Sabato 13 Luglio 2024

La Chiesa austriaca ha un problema in più. Non le bastano quelli dovuti alle intemperanze del vescovo Alois Schwarz o all’esodo costante di fedeli. Ora deve farsi carico anche dei problemi della diocesi contermine del Liechtenstein.

Il Liechtenstein non è parte dell’Austria. È un Principato autonomo che confina con il Vorarlberg, all’estremità occidentale dell’Austria, e che è noto al mondo soprattutto come sede di banche compiacenti con chi deve mettere al sicuro denaro sulla cui provenienza è meglio tacere. Ciononostante la storia di questo piccolo Stato di soli 40.000 abitanti si intreccia con quella austriaca. Basti dire che i principi “von und zu Liechtenstein” trascorrono molta parte dell’anno a Vienna, dove hanno due palazzi, in cui custodiscono le loro preziose collezioni di opere d’arte (visitabili dal pubblico).

Questa vicinanza storica e geografica ha ripercussioni anche in campo ecclesiastico. Da poco l’arcivescovo Wolfgang Haas (nella foto), a capo della Diocesi del Principato, ha compiuto i 75 anni e, come da prassi, ha rassegnato le sue dimissioni. In questi casi di solito la Santa Sede prega il dimissionario di restare in carica ancora per un po’, in attesa della nomina di un successore. Questa volta, invece, le dimissioni sono state immediatamente accolte e, in sostituzione di mons. Haas, il Vaticano ha subito nominato amministratore apostolico (non quindi suo successore) il vescovo Benno Elbs, che era e continua ad essere a capo della contermine Diocesi del Vorarlberg.
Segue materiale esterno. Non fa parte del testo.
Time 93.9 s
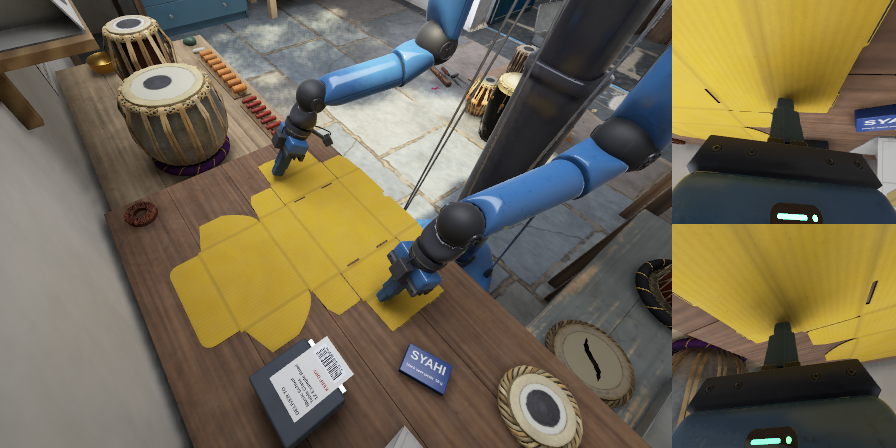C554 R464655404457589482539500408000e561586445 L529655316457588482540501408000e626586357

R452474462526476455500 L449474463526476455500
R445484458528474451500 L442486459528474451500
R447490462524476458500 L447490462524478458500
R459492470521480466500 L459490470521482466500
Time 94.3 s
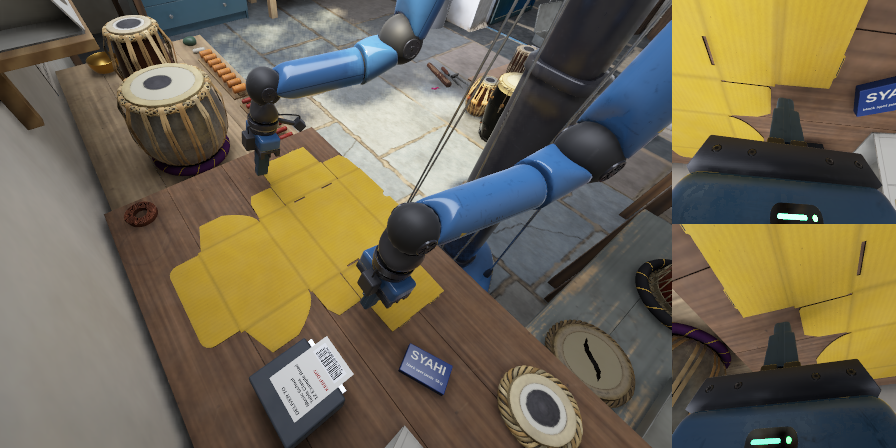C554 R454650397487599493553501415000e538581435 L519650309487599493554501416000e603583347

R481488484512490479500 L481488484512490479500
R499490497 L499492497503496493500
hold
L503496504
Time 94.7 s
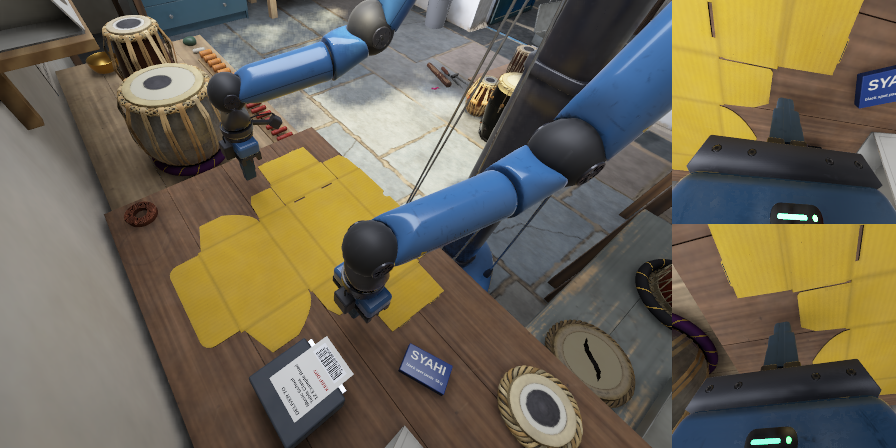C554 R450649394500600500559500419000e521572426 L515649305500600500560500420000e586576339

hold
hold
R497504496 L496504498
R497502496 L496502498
Come mai tanta fretta di scaricare Haas? L’arcivescovo del Liechtenstein era una spina nel fianco per Roma. Aveva fatto della sua Diocesi la roccaforte dell’ala più conservatrice della Chiesa, quella che avrebbe preferito che il Concilio Vaticano II non ci fosse mai stato.
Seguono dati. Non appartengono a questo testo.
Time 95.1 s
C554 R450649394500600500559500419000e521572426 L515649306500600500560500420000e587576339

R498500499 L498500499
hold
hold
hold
Sotto la sua guida il Liechtenstein era diventato un polo d’attrazione per i preti ultraconservatori. Se ovunque in Europa – almeno in quella occidentale – la Chiesa soffre per la mancanza di sacerdoti, nel Liechtenstein ce ne sono più che in abbondanza: 60 per un gregge di fedeli che non raggiunge il 70% della popolazione, distribuiti in 11 comuni. Sono per lo più preti immigrati da altre aree di lingua tedesca. Alcuni di essi sono stati ordinati sacerdoti dallo stesso Haas, perché nelle loro diocesi di provenienza non avrebbero avuto i requisiti per l’ordinazione sacerdotale.
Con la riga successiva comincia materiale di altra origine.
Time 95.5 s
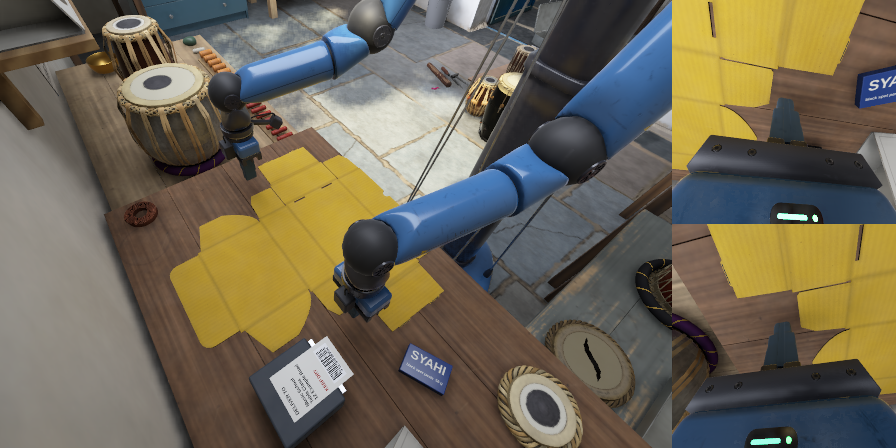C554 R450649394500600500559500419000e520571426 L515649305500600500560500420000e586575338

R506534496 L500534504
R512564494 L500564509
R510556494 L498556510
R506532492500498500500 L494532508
Per giunta, l’arcivescovo Haas si era rifiutato di collaborare alla preparazione del Sinodo mondiale dei vescovi. Un affronto al Papa che non poteva essere ignorato. Haas non era stato esonerato dal suo incarico, ma appena ha compiuto i 75 anni è stato subito rimosso.

L’amministratore apostolico Benno Elbs sembrerebbe la persona giusta per rimettere le cose a posto. Prima della vocazione sacerdotale era stato psicoterapeuta e questa sua esperienza, si dice, potrebbe essergli utile ora per ricomporre la situazione nel Liechtenstein. Che, peraltro, è vicinissimo a Feldkirch, alla sede della Diocesi del Vorarlberg. Ci si va avanti e indietro in mezza giornata. Certamente è più vicina della Carinzia, dove pure Benno Elbs era stato chiamato ad affiancare l’arcivescovo di Salisburgo, Franz Lackner, nel vano tentativo di appianare la vertenza aperta con il vescovo Schwarz.

Purtuttavia il nuovo incarico preoccupa i collaboratori di mons. Elbs. Anche la Chiesa del Vorarlberg ha i suoi problemi e non si vorrebbe che ora fossero trascurati, perché il loro pastore deve occuparsi di quelli del Liechtenstein.